The move is the first official action from FTX CEO John Ray against the company’s previous management. suit foot In the United States Bankruptcy Court for the District of Delaware, it is seeking to recover the money spent during the acquisition.

FTX is suing SBF and its inner circle

According to the court document, the plaintiffs accused the former management of taking advantage of FTX Group’s lack of controls and record-keeping to inflate Embed’s valuation and intentionally buying the platform for more than it was worth.

The defendants, who are directed to FTX Insiders, did little due diligence on Embed, because they prioritized speed above everything else in the transaction. They agreed to all terms proposed during negotiations by Michael Giles, Embed’s founder and CEO, who was also the sole representative.

Giles walked away from the deal with approximately $157 million and an “exorbitant and unjustified retention premium” as an incentive to quickly complete the sale.

FTX began acquisition negotiations with Giles at the end of March 2022. By mid-April of the same year, the two parties signed a “Memorandum of Terms”, allocating an enterprise $220 million to Embed with a $75 million retention bonus for platform employees, including $55 million in platform employees. for Giles.

However, when the deal was finalized in September — just weeks before FTX Group went bankrupt — FTX insiders had spent more than $248 million to acquire Embed. The plaintiffs allege that while the deal took about six months, the basic terms were negotiated and agreed upon within two weeks.
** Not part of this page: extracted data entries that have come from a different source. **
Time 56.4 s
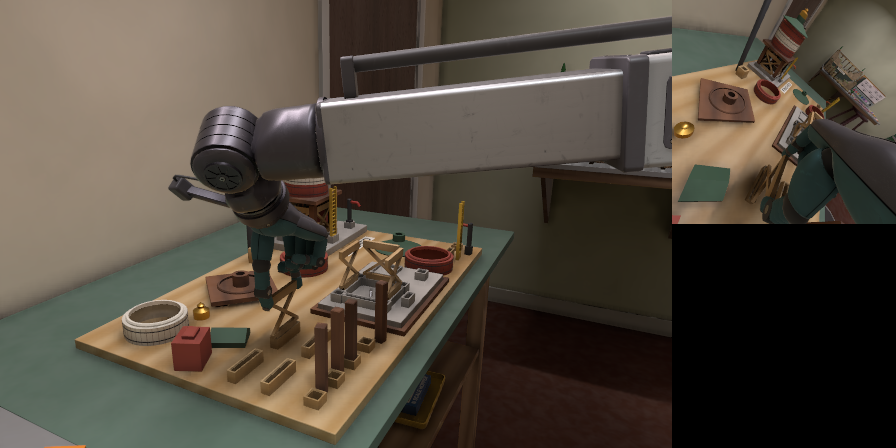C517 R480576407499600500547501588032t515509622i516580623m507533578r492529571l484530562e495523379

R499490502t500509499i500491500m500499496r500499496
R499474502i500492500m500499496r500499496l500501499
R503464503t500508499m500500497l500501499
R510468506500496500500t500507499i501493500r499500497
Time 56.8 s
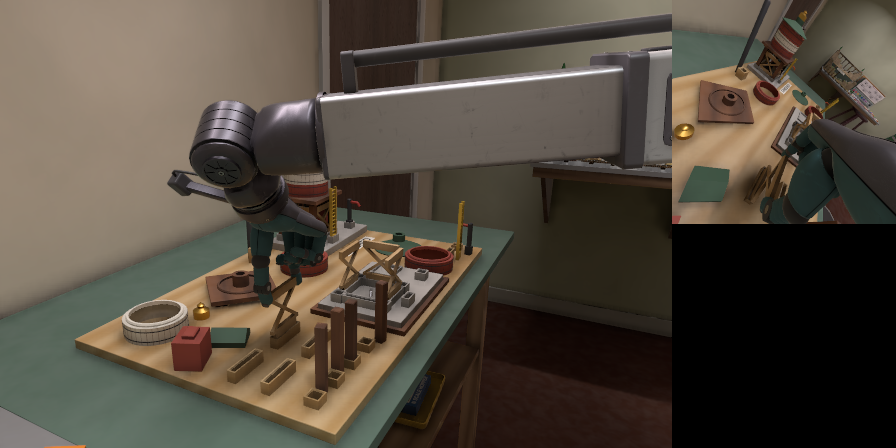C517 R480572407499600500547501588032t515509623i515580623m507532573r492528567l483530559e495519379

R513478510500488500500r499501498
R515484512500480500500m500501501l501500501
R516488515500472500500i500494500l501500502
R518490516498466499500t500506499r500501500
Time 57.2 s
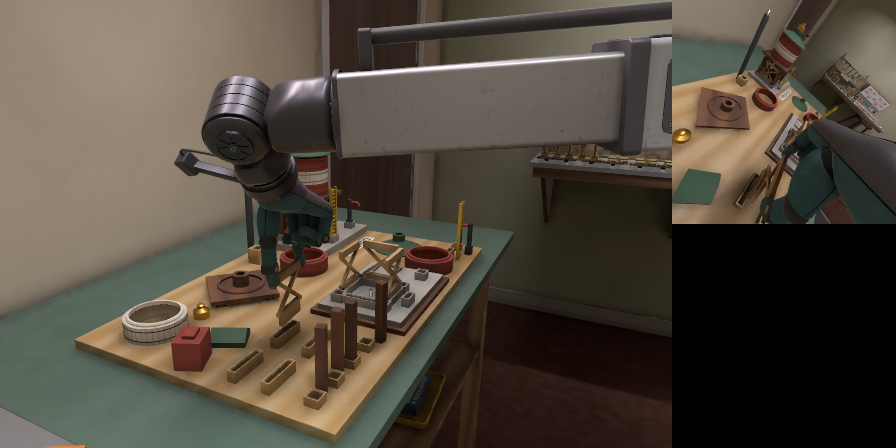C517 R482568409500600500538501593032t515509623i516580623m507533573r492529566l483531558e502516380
FTX seeks $250 million in recovery

Further, plaintiffs charged SBF, Singh, and Wang with causing the bankrupt entity to issue simple stock future agreements (SAFEs), which can be converted into common stock if it files for Chapter 11 bankruptcy.

Ray is seeking through his attorney to have the safe deposits canceled and to recover the money spent during the Embed acquisition. The plaintiffs also asked the court to order the defendants to bear the legal costs of the lawsuit.

Meanwhile, the plaintiffs too foot Deduction action against Giles, employees and former shareholders of Embed. Some of his past stockholders include Silicon Valley venture capital firms such as Y Combinator, Bain Capital Ventures, and 9 Yards.